Some fifty years later, Fromm’s concerns speak directly to the Trumpocene and how the American people got here and hopefully can escape it before we run out of time.
When I am emailed or otherwise speak with people who tell me that they are principled liberals, progressives or “good lefties”, which in their minds means they cannot in good conscience support President Biden, I have a standard reply. I tell them to make a list of all the issues they purport to care about so much. Look very carefully at the list. There is not one real issue on that list that Donald Trump, his MAGA people and the Republican Party will address in a way that you would like. Moreover, they will make all those things far worse in ways you likely cannot even imagine.

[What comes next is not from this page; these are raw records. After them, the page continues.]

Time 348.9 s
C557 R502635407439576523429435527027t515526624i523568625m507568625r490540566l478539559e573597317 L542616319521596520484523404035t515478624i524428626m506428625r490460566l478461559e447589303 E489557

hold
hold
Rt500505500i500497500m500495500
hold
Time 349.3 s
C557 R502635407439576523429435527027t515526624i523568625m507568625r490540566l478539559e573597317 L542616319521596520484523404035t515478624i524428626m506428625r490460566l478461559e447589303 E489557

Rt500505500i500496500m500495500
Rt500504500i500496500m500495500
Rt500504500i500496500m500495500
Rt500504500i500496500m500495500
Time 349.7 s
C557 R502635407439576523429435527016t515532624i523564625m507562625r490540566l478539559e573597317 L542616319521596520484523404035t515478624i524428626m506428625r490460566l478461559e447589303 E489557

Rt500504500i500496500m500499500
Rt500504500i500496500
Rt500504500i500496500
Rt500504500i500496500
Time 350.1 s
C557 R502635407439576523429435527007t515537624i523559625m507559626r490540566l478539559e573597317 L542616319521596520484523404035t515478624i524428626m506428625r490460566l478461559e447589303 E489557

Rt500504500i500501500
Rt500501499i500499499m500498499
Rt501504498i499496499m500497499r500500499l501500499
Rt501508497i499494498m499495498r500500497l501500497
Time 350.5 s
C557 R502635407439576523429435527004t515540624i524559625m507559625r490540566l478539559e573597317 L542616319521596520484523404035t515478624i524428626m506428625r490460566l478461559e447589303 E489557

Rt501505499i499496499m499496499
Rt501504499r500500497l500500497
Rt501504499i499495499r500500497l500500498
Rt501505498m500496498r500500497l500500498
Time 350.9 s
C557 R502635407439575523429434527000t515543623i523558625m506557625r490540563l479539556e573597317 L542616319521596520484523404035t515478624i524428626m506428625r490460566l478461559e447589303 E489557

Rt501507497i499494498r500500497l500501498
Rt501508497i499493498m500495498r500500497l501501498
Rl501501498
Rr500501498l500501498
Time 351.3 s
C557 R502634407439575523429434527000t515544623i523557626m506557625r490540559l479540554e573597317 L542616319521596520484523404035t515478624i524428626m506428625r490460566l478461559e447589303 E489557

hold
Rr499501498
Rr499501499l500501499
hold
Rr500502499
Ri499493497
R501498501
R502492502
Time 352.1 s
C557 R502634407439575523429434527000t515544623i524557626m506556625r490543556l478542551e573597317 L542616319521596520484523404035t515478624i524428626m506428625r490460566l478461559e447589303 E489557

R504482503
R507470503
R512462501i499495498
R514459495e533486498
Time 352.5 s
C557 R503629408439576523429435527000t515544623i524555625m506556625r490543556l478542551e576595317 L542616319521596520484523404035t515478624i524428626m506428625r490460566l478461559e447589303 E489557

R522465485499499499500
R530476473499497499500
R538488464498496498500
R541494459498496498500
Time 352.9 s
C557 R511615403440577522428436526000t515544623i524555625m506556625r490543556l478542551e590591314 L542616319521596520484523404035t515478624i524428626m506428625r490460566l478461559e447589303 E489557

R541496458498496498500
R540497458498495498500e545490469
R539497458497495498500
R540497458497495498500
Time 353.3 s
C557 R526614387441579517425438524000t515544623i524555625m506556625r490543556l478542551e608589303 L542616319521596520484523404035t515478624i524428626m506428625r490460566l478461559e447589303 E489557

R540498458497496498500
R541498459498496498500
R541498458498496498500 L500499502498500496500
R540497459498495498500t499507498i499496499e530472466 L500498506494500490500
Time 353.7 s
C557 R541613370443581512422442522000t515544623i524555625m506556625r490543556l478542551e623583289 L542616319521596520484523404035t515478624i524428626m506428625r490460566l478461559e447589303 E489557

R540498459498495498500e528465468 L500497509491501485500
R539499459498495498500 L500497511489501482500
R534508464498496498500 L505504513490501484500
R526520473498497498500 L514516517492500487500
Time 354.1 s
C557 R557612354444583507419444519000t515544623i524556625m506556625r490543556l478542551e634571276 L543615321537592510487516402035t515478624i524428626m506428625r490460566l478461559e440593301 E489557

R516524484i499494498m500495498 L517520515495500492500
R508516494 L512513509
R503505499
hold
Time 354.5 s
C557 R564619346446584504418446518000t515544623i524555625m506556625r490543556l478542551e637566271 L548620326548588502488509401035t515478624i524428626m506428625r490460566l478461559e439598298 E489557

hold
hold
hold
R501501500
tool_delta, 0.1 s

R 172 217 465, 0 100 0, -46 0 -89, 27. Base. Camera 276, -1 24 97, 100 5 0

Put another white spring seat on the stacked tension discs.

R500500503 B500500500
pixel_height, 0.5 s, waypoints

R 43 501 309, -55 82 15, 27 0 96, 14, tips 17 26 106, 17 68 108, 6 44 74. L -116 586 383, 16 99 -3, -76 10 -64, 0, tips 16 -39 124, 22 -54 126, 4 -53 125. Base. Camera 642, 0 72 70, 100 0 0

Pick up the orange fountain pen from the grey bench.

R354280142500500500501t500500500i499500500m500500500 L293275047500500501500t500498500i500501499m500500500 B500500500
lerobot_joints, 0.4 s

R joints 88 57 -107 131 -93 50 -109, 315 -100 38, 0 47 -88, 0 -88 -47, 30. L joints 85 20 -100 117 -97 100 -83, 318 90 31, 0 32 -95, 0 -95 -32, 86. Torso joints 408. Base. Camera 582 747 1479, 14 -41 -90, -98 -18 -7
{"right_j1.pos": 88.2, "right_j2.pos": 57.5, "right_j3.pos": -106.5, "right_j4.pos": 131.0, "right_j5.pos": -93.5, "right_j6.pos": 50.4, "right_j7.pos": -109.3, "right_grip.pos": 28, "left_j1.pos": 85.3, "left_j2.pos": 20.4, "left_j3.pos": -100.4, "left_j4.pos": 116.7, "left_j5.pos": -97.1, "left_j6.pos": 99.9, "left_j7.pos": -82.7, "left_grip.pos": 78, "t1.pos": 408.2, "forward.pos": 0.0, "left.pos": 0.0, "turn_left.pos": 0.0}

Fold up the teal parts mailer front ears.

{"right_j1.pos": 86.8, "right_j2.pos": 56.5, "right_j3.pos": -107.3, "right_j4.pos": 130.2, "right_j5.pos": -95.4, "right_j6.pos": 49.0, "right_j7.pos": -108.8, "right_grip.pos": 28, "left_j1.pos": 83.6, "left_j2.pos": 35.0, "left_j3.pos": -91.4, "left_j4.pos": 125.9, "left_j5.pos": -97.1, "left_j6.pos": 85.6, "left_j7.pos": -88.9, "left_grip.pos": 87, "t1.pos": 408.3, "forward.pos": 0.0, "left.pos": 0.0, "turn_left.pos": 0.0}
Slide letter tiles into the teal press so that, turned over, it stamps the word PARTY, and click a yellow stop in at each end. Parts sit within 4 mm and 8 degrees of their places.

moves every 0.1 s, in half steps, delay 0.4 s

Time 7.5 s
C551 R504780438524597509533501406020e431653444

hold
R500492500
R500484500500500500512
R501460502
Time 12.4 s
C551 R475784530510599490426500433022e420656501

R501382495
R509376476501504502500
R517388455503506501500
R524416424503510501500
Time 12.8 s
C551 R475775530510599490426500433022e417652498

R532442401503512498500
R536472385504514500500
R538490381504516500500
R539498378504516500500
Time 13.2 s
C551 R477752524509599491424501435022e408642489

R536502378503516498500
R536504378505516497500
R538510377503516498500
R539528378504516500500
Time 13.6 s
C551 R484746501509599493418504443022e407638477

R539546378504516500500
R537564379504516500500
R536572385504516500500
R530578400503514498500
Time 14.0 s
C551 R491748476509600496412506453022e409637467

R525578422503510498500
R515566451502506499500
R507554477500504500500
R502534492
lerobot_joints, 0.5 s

Thus, to convince oneself that not voting for Biden is a type of great strategic move and the long game where the Democrats will be forced to adapt after they are defeated in the 2024 election is silly talk to the extreme. Donald Trump will be America’s first dictator; he and his successors will not leave power; burning down the proverbial village in order to save it does not work.
So please listen to Hillary Clinton and the other alarm-sounders this time. They are trying to save the American people and American democracy. But in the end the American people will have to exercise the agency, intelligence, reason, and be responsible enough to save themselves.